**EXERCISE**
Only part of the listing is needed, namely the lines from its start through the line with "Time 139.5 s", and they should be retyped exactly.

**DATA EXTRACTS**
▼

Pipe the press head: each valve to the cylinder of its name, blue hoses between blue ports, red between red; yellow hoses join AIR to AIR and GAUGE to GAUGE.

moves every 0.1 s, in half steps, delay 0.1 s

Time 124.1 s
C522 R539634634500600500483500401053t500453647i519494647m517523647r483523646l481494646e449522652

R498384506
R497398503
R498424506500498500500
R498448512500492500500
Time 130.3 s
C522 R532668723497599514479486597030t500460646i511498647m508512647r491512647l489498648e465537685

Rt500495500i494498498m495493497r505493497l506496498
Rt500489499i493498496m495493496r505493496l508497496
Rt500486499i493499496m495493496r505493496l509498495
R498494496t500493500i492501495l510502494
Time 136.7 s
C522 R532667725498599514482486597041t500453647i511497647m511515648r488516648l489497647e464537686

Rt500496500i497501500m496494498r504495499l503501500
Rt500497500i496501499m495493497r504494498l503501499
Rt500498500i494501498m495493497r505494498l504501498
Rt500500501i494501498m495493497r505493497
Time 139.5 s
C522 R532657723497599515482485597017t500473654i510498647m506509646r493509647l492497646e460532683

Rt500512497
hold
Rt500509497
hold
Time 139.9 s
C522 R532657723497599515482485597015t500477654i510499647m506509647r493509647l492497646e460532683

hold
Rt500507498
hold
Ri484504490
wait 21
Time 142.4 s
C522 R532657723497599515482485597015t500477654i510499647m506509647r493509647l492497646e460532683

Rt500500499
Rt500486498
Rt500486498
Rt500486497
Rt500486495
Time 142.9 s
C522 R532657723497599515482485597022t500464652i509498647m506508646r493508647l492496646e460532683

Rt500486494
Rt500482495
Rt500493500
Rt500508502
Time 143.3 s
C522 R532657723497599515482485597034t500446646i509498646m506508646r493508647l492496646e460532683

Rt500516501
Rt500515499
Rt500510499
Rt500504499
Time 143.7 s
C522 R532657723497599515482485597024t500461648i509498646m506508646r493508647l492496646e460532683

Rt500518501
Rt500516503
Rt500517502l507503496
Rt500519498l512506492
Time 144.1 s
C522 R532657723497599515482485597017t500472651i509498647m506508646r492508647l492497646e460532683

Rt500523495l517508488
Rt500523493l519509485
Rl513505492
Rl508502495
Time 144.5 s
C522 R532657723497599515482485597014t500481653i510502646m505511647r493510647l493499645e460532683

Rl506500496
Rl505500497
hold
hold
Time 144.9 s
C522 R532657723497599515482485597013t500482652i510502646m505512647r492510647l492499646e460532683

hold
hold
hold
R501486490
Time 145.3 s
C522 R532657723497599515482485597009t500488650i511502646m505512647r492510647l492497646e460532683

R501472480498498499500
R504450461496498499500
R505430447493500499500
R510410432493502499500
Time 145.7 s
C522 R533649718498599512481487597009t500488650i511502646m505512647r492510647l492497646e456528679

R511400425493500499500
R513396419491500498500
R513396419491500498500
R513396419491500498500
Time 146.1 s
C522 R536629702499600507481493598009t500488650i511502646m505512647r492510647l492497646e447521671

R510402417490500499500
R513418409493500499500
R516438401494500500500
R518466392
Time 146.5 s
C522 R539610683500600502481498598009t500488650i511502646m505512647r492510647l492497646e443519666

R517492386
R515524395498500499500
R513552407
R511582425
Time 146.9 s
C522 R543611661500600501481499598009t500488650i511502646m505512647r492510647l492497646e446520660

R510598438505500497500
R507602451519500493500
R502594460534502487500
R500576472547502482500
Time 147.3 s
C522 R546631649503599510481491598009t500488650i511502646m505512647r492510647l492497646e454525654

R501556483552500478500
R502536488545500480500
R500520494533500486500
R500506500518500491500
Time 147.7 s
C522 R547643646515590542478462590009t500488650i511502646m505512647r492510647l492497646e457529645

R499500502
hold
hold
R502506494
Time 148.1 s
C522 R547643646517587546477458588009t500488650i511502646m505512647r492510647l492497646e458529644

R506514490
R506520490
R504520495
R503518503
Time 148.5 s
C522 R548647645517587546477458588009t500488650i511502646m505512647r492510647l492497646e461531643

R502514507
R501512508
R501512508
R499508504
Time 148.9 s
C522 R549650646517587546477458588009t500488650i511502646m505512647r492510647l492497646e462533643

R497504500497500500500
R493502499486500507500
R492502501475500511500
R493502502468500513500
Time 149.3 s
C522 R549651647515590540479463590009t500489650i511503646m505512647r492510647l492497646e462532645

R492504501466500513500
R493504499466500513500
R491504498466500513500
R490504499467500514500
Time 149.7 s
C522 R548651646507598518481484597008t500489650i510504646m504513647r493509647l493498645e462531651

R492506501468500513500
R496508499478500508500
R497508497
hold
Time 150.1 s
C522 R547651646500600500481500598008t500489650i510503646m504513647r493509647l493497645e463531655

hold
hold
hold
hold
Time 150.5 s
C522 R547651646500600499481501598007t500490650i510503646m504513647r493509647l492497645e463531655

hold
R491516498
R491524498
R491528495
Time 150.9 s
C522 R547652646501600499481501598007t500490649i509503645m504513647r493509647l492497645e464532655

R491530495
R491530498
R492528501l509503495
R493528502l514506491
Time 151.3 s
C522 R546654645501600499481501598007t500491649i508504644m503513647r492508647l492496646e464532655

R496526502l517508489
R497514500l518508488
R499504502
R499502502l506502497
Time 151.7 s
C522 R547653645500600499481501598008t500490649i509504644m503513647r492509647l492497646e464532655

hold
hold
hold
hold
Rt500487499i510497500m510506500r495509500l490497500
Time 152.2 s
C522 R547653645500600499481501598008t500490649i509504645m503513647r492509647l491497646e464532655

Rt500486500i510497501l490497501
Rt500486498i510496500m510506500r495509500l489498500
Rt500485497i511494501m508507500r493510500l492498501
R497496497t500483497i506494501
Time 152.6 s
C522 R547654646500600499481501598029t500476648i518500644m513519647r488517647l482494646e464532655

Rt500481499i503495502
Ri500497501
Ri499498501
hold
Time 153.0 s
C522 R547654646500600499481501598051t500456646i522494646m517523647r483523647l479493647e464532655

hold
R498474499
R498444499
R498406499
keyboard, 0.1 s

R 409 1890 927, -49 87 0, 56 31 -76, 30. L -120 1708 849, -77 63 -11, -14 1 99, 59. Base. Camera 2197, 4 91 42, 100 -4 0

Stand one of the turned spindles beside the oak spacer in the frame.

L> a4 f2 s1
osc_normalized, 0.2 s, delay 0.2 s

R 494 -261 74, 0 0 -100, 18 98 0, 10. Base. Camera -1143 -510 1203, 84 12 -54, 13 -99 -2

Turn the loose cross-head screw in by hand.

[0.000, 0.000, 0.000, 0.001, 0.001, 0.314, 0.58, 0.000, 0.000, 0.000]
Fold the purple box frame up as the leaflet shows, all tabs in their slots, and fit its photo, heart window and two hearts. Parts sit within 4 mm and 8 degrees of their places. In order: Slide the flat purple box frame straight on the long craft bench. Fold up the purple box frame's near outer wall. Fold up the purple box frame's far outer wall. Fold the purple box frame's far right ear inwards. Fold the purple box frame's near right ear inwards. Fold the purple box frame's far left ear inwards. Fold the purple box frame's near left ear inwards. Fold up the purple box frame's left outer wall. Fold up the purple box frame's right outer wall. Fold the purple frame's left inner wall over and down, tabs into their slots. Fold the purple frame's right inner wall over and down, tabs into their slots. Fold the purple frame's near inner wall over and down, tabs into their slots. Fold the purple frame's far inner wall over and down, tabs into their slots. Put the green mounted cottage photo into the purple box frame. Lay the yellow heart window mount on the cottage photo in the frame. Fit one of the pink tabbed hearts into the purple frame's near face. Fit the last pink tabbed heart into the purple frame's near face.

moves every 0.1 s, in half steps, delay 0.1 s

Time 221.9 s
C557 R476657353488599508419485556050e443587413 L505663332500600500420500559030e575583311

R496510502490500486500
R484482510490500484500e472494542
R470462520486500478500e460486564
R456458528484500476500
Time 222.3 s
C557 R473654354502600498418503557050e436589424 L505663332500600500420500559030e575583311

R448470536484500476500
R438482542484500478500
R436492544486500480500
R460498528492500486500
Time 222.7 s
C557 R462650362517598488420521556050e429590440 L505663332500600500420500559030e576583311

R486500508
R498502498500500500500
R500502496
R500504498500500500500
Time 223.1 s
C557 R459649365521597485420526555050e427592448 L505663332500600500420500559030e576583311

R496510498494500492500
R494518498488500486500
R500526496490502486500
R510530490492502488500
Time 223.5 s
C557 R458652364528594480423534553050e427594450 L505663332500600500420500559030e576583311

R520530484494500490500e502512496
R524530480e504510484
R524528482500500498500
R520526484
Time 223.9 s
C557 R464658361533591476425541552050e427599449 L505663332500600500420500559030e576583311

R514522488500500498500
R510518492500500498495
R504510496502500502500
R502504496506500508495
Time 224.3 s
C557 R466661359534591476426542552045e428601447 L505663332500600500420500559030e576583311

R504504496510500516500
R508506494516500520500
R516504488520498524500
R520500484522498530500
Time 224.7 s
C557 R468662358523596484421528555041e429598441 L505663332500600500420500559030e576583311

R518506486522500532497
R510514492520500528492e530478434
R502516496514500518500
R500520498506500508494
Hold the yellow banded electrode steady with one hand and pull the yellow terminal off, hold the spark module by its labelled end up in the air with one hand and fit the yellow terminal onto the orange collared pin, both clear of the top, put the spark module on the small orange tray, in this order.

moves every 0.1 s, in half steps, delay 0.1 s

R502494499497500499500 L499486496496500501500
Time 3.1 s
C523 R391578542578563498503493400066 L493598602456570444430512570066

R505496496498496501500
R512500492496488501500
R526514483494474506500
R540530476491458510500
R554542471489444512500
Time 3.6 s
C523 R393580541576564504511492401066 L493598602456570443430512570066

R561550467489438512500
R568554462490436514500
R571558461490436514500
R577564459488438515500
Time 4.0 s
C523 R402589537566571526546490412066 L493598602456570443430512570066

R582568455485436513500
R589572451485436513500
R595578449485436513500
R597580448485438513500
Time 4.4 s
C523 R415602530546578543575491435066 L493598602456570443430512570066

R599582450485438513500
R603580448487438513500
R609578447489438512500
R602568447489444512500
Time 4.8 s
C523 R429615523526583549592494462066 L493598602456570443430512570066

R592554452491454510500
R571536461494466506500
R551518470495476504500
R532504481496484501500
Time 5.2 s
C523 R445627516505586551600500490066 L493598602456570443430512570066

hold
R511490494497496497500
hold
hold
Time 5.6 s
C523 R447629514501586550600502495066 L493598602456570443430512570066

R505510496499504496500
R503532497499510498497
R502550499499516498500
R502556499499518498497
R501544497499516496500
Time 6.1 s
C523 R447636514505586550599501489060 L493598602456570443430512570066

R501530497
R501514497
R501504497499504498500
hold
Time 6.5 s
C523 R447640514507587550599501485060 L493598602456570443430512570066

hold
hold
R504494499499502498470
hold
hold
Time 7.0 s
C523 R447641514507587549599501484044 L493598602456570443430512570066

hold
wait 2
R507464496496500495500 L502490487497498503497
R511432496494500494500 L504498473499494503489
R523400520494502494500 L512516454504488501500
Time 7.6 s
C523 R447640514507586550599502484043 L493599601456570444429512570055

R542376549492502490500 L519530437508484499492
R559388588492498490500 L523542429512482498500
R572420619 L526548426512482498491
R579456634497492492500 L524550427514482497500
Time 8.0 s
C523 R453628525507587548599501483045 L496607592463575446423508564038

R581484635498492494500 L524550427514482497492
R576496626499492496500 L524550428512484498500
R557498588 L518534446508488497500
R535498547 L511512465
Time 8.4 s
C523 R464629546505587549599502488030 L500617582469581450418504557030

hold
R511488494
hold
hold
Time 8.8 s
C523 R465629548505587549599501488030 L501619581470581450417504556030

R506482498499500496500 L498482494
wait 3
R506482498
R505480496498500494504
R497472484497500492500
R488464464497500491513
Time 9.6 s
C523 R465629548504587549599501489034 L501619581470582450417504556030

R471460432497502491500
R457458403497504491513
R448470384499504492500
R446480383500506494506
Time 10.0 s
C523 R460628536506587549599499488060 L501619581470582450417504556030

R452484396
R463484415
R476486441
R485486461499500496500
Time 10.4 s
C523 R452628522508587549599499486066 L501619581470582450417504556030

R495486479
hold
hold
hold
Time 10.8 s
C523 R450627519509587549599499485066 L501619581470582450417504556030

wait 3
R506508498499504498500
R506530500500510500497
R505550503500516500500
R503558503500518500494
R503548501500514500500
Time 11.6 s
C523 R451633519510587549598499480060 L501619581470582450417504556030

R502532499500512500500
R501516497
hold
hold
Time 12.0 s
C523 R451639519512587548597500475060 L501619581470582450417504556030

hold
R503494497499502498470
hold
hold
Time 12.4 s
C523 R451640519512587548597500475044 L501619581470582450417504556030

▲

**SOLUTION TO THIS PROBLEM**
Pipe the press head: each valve to the cylinder of its name, blue hoses between blue ports, red between red; yellow hoses join AIR to AIR and GAUGE to GAUGE.

moves every 0.1 s, in half steps, delay 0.1 s

Time 124.1 s
C522 R539634634500600500483500401053t500453647i519494647m517523647r483523646l481494646e449522652

R498384506
R497398503
R498424506500498500500
R498448512500492500500
Time 130.3 s
C522 R532668723497599514479486597030t500460646i511498647m508512647r491512647l489498648e465537685

Rt500495500i494498498m495493497r505493497l506496498
Rt500489499i493498496m495493496r505493496l508497496
Rt500486499i493499496m495493496r505493496l509498495
R498494496t500493500i492501495l510502494
Time 136.7 s
C522 R532667725498599514482486597041t500453647i511497647m511515648r488516648l489497647e464537686

Rt500496500i497501500m496494498r504495499l503501500
Rt500497500i496501499m495493497r504494498l503501499
Rt500498500i494501498m495493497r505494498l504501498
Rt500500501i494501498m495493497r505493497
Time 139.5 s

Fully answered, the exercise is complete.